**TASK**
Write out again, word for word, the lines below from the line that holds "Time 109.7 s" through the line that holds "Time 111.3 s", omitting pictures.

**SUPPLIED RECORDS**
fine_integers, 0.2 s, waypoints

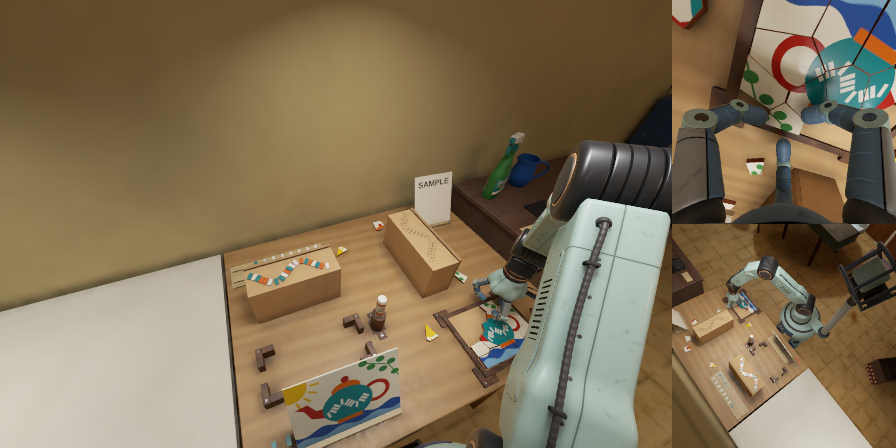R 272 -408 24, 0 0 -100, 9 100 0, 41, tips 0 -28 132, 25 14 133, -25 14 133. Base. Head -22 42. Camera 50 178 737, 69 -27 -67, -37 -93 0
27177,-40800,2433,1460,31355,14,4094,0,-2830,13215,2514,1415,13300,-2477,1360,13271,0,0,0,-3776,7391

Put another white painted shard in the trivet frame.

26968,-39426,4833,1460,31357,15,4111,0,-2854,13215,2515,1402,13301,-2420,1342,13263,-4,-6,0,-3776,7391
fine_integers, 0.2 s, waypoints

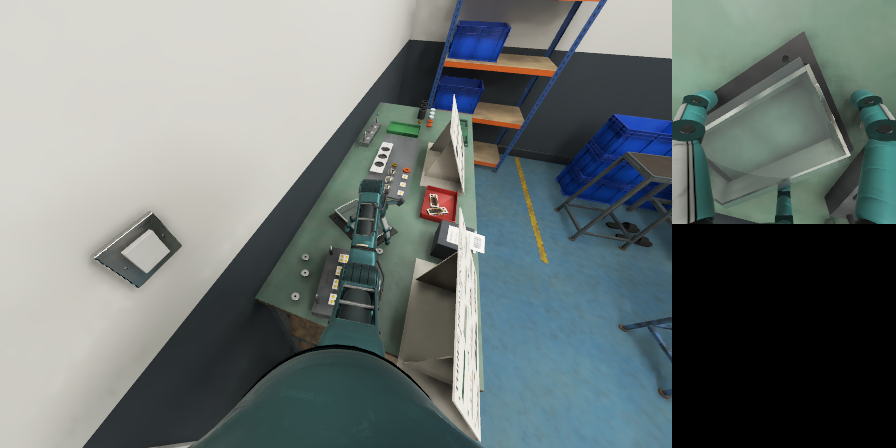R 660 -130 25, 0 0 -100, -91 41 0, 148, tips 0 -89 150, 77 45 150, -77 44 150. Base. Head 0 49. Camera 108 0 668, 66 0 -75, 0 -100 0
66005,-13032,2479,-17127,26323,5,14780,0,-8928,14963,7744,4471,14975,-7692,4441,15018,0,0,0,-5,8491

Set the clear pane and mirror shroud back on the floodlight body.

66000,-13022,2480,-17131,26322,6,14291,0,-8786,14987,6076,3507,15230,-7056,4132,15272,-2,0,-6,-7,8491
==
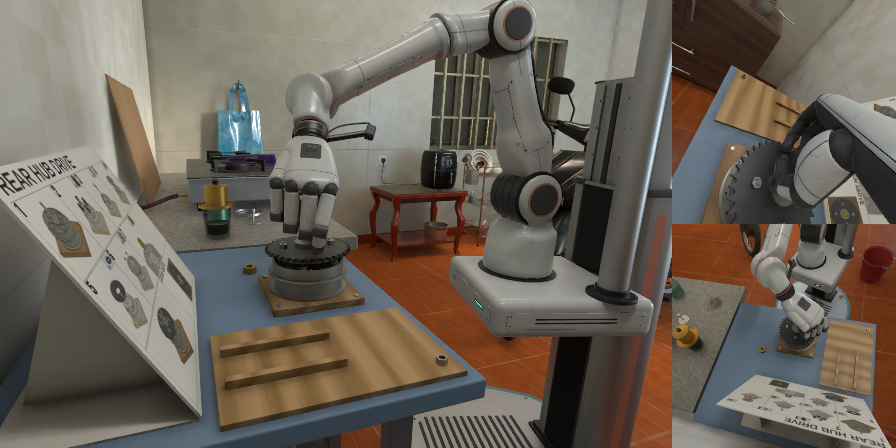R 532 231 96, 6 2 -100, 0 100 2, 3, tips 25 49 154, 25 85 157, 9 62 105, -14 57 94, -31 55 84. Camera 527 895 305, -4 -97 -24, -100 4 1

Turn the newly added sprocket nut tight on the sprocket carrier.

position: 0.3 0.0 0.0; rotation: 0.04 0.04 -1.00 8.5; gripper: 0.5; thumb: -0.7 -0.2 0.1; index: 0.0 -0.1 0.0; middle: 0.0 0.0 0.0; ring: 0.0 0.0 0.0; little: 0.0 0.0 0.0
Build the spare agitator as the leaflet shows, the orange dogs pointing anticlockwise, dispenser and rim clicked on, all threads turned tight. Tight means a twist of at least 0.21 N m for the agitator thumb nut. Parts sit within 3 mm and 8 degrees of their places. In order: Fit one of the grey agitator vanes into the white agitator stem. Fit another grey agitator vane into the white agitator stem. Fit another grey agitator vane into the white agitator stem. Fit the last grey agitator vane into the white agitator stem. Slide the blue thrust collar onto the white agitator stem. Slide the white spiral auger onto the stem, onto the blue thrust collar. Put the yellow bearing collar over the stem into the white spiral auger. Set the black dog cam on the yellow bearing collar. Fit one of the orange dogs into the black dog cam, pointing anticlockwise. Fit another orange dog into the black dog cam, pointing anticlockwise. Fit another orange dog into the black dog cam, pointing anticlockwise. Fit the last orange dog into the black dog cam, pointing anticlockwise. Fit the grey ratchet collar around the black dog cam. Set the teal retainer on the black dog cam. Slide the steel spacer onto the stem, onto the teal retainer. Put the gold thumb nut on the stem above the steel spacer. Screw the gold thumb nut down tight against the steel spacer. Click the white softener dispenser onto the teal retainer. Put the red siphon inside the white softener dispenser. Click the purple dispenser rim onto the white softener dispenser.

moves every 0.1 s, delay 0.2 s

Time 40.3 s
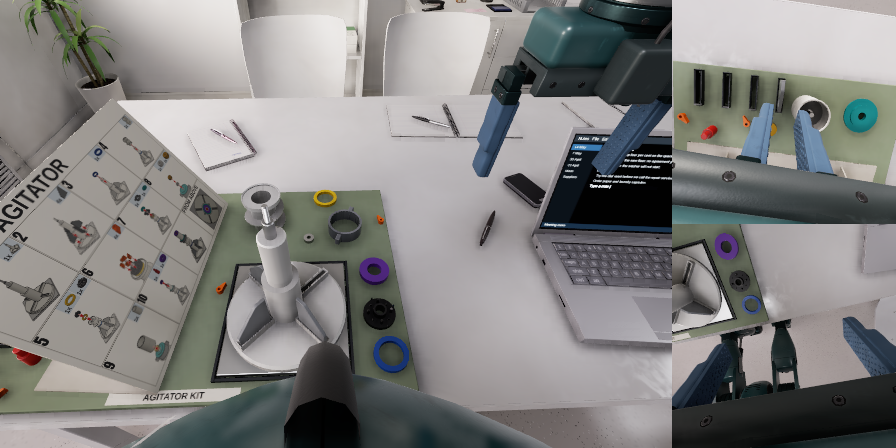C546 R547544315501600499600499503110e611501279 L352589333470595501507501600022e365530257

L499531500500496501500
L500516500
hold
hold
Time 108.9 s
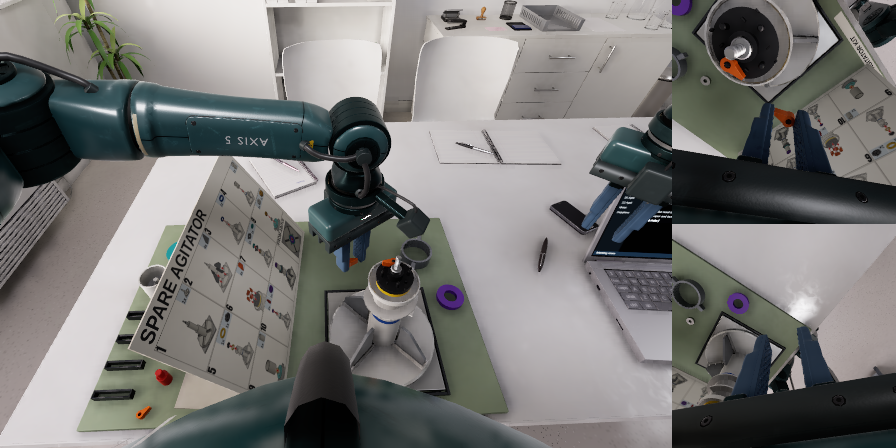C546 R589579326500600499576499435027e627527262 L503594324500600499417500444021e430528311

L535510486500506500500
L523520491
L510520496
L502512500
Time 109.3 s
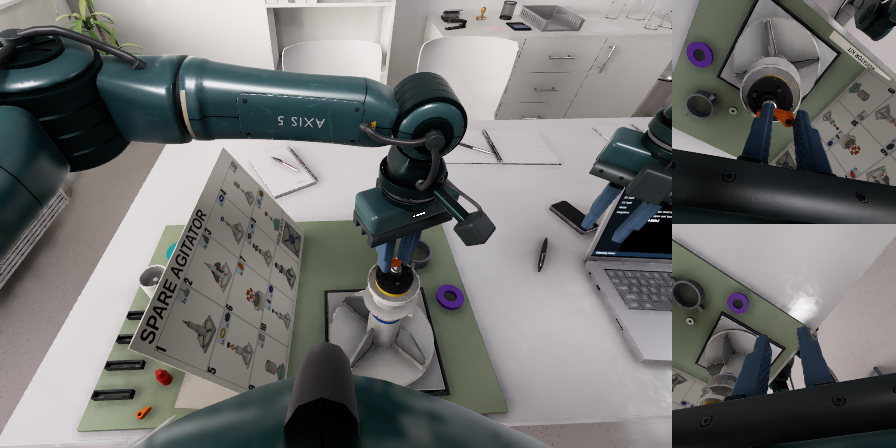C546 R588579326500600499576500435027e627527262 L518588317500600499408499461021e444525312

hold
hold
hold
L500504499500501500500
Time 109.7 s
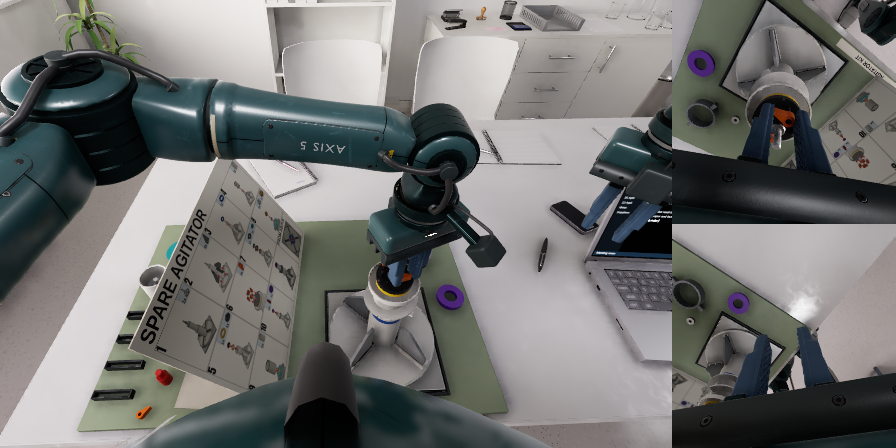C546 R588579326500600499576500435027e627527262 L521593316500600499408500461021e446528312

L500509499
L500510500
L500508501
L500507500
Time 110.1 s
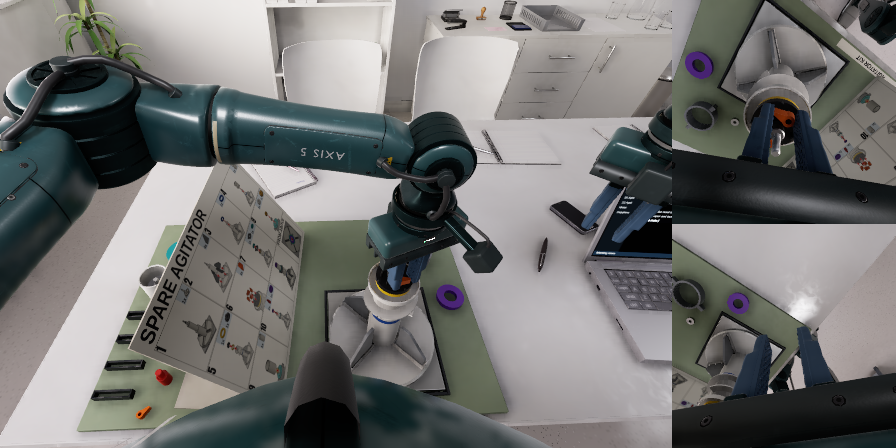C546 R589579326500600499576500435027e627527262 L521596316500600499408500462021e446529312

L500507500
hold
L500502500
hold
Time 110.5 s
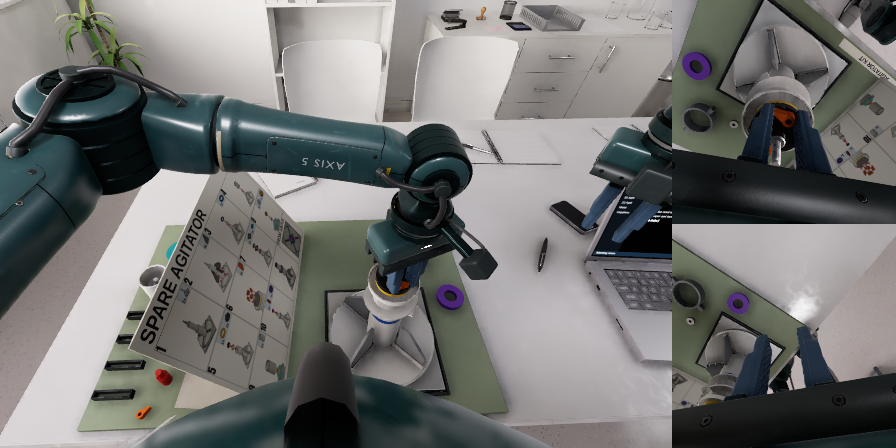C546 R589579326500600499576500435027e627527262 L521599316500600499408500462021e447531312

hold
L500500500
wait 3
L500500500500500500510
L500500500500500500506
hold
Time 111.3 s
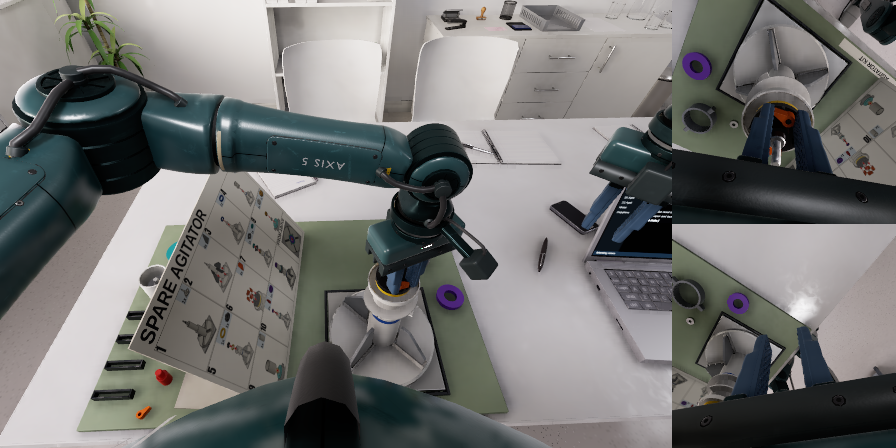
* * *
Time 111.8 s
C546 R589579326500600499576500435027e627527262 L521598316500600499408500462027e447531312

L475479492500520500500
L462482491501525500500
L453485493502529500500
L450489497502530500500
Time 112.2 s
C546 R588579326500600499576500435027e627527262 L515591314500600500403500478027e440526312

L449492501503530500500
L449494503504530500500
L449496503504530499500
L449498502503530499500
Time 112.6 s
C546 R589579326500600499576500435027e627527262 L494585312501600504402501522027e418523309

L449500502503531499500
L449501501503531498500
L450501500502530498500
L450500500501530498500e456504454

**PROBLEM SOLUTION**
Time 109.7 s
C546 R588579326500600499576500435027e627527262 L521593316500600499408500461021e446528312

L500509499
L500510500
L500508501
L500507500
Time 110.1 s
C546 R589579326500600499576500435027e627527262 L521596316500600499408500462021e446529312

L500507500
hold
L500502500
hold
Time 110.5 s
C546 R589579326500600499576500435027e627527262 L521599316500600499408500462021e447531312

hold
L500500500
wait 3
L500500500500500500510
L500500500500500500506
hold
Time 111.3 s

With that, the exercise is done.